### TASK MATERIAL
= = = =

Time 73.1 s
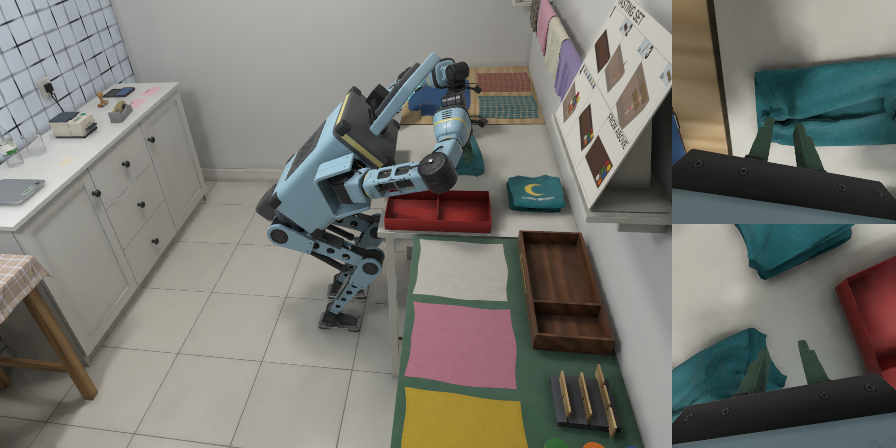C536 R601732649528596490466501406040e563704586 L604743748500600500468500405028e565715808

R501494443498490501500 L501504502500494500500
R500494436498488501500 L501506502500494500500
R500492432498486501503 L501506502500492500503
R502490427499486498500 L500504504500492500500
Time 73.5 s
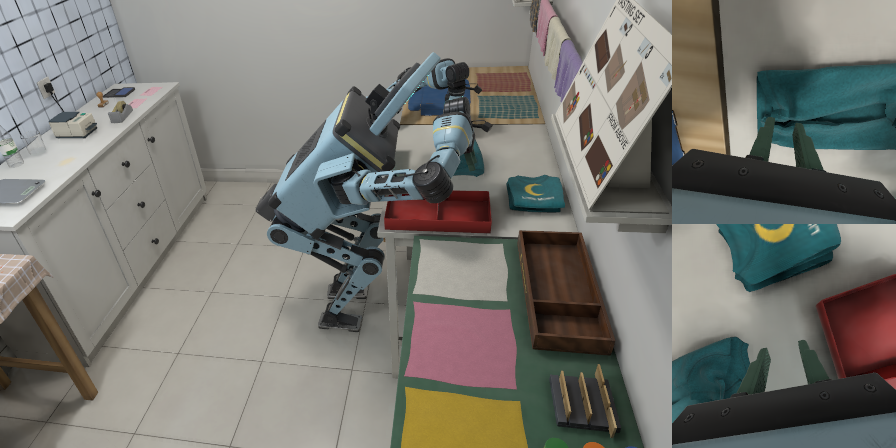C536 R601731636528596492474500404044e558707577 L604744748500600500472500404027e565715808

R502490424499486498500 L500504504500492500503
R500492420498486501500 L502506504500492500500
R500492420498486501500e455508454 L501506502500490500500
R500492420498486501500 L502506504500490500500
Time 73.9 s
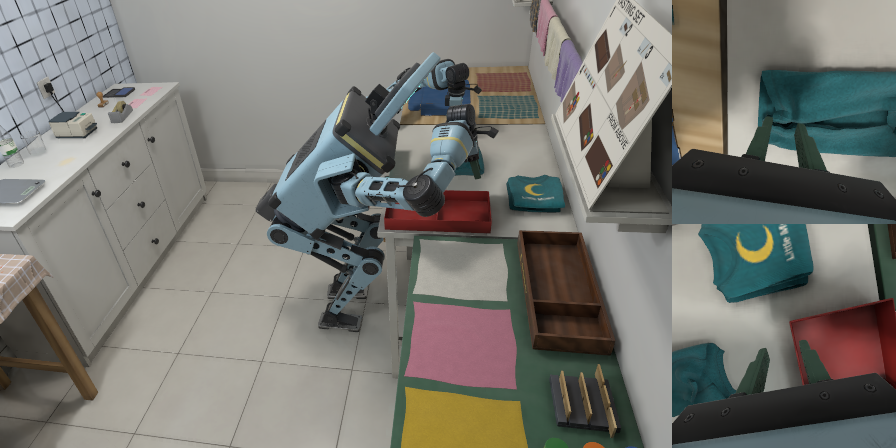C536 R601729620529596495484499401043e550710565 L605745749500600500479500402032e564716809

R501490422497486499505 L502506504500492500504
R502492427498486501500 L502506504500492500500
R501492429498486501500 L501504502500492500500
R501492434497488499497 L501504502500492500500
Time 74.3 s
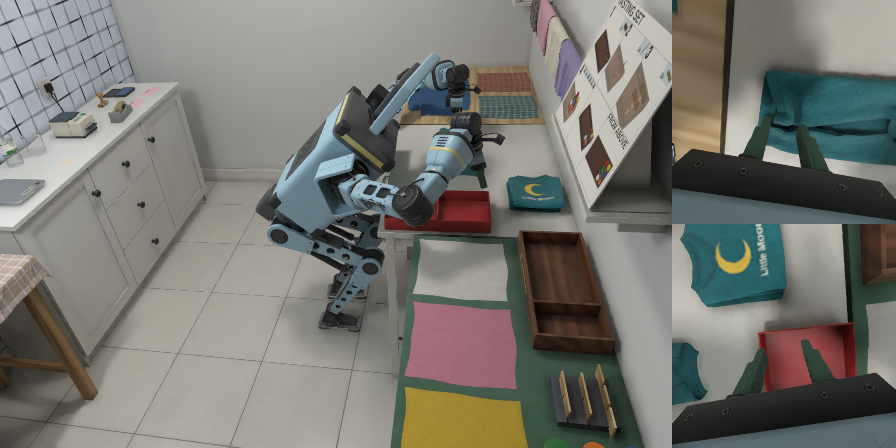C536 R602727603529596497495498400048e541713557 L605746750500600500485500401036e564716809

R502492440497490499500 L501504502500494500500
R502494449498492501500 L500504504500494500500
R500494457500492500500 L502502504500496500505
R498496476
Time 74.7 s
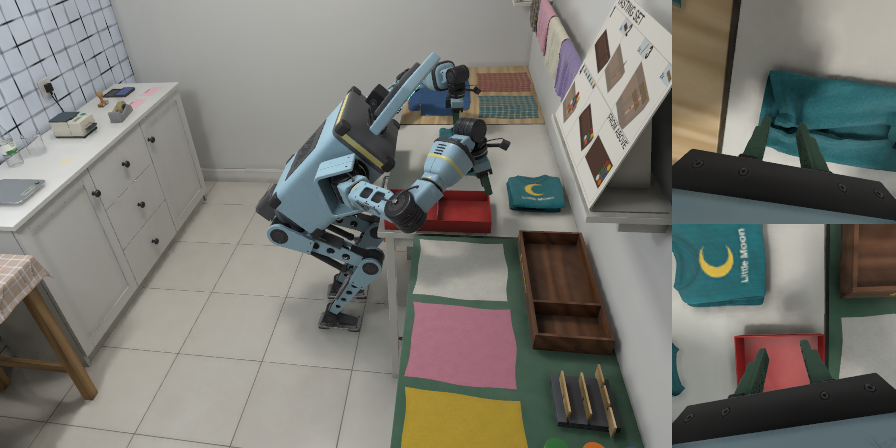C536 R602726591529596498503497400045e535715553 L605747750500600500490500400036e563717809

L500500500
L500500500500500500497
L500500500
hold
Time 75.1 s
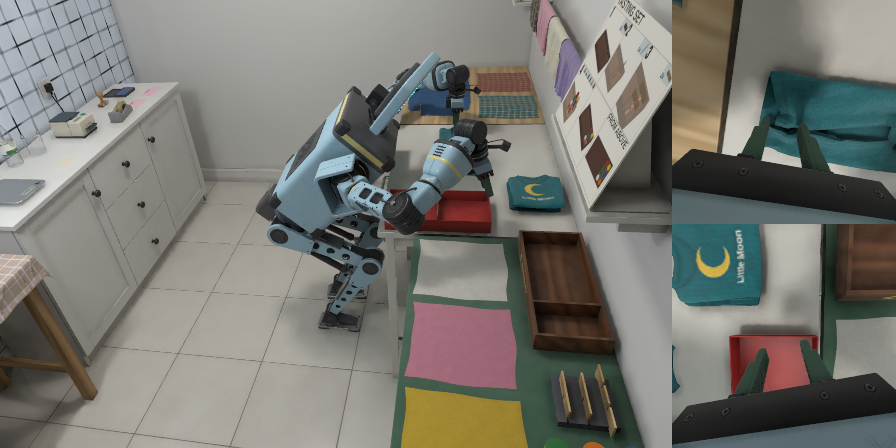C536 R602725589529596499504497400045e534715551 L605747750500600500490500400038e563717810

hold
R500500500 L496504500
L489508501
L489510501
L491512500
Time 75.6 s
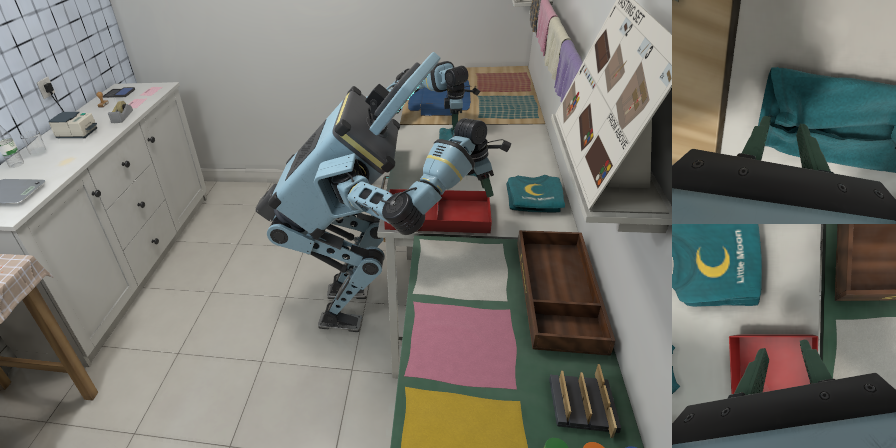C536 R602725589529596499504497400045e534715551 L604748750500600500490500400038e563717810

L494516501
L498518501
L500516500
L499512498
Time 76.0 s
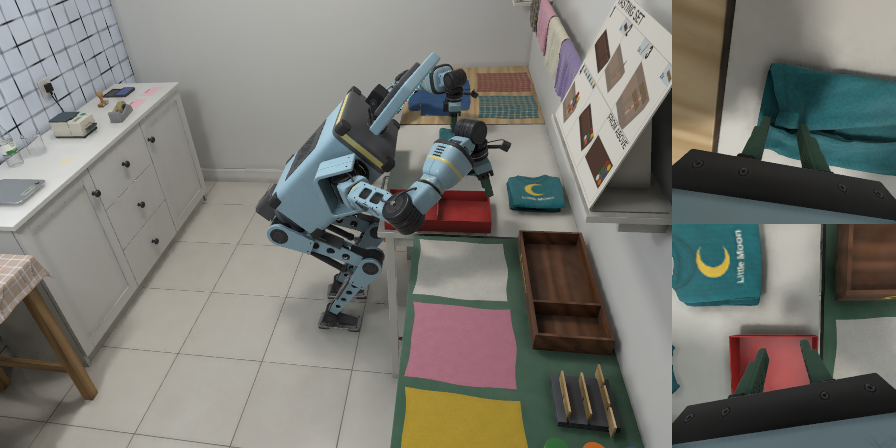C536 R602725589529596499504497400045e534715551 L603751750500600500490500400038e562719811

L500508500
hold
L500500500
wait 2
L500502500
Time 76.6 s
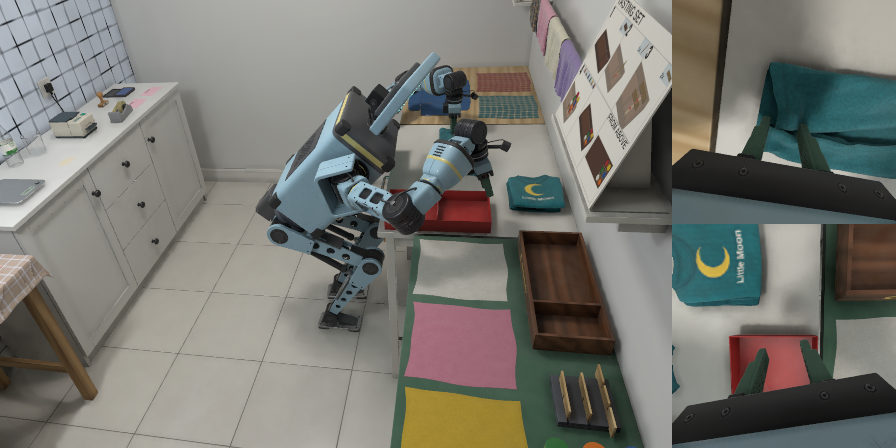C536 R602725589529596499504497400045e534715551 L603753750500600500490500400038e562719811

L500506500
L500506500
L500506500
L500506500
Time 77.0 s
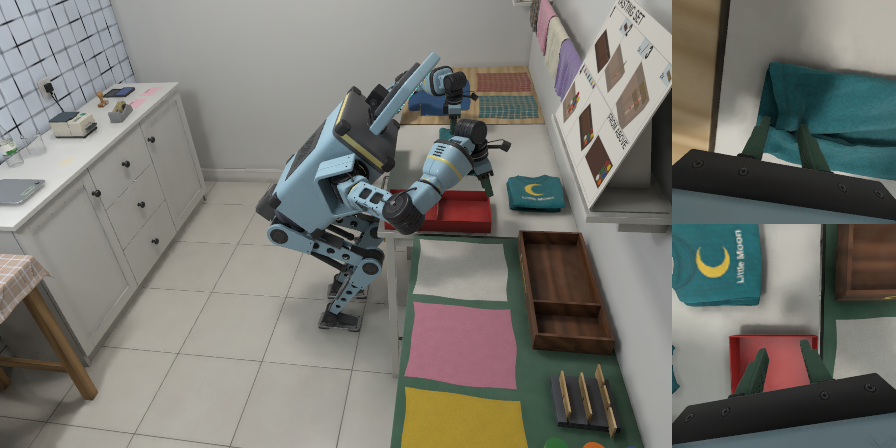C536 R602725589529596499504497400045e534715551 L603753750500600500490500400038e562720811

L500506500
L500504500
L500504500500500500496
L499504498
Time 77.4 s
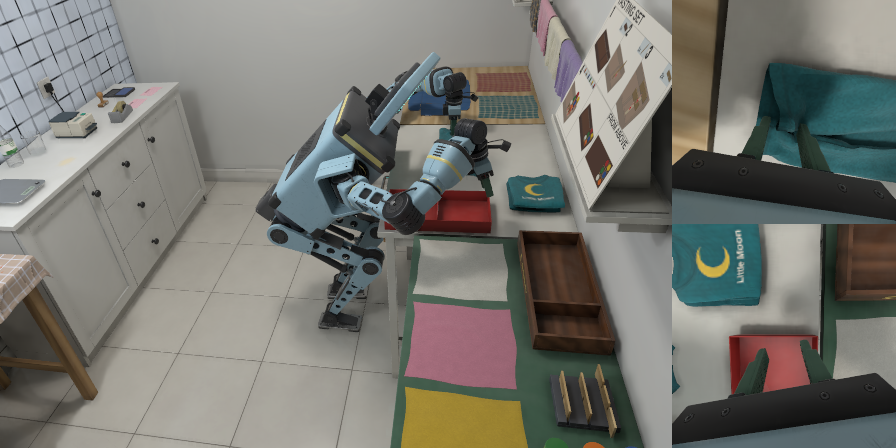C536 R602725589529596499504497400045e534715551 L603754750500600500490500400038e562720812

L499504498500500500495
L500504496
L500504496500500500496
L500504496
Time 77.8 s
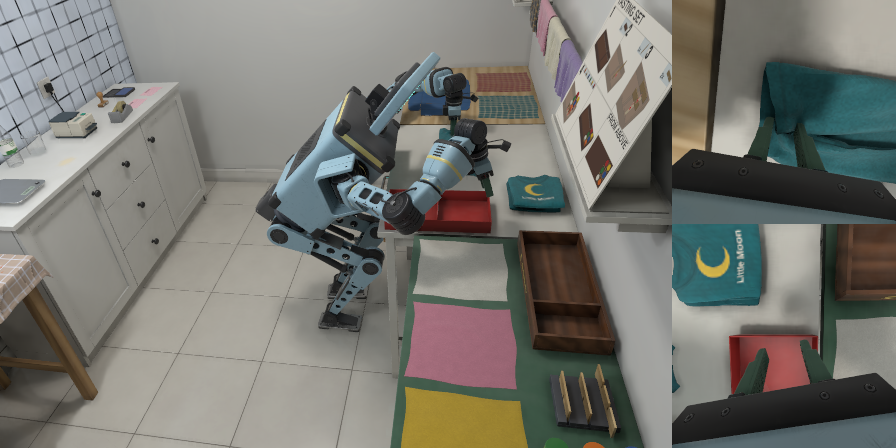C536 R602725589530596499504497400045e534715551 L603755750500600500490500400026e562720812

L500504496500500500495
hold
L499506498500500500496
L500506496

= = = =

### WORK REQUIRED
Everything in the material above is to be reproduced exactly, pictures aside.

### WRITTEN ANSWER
Time 73.1 s
C536 R601732649528596490466501406040e563704586 L604743748500600500468500405028e565715808

R501494443498490501500 L501504502500494500500
R500494436498488501500 L501506502500494500500
R500492432498486501503 L501506502500492500503
R502490427499486498500 L500504504500492500500
Time 73.5 s
C536 R601731636528596492474500404044e558707577 L604744748500600500472500404027e565715808

R502490424499486498500 L500504504500492500503
R500492420498486501500 L502506504500492500500
R500492420498486501500e455508454 L501506502500490500500
R500492420498486501500 L502506504500490500500
Time 73.9 s
C536 R601729620529596495484499401043e550710565 L605745749500600500479500402032e564716809

R501490422497486499505 L502506504500492500504
R502492427498486501500 L502506504500492500500
R501492429498486501500 L501504502500492500500
R501492434497488499497 L501504502500492500500
Time 74.3 s
C536 R602727603529596497495498400048e541713557 L605746750500600500485500401036e564716809

R502492440497490499500 L501504502500494500500
R502494449498492501500 L500504504500494500500
R500494457500492500500 L502502504500496500505
R498496476
Time 74.7 s
C536 R602726591529596498503497400045e535715553 L605747750500600500490500400036e563717809

L500500500
L500500500500500500497
L500500500
hold
Time 75.1 s
C536 R602725589529596499504497400045e534715551 L605747750500600500490500400038e563717810

hold
R500500500 L496504500
L489508501
L489510501
L491512500
Time 75.6 s
C536 R602725589529596499504497400045e534715551 L604748750500600500490500400038e563717810

L494516501
L498518501
L500516500
L499512498
Time 76.0 s
C536 R602725589529596499504497400045e534715551 L603751750500600500490500400038e562719811

L500508500
hold
L500500500
wait 2
L500502500
Time 76.6 s
C536 R602725589529596499504497400045e534715551 L603753750500600500490500400038e562719811

L500506500
L500506500
L500506500
L500506500
Time 77.0 s
C536 R602725589529596499504497400045e534715551 L603753750500600500490500400038e562720811

L500506500
L500504500
L500504500500500500496
L499504498
Time 77.4 s
C536 R602725589529596499504497400045e534715551 L603754750500600500490500400038e562720812

L499504498500500500495
L500504496
L500504496500500500496
L500504496
Time 77.8 s
C536 R602725589530596499504497400045e534715551 L603755750500600500490500400026e562720812

L500504496500500500495
hold
L499506498500500500496
L500506496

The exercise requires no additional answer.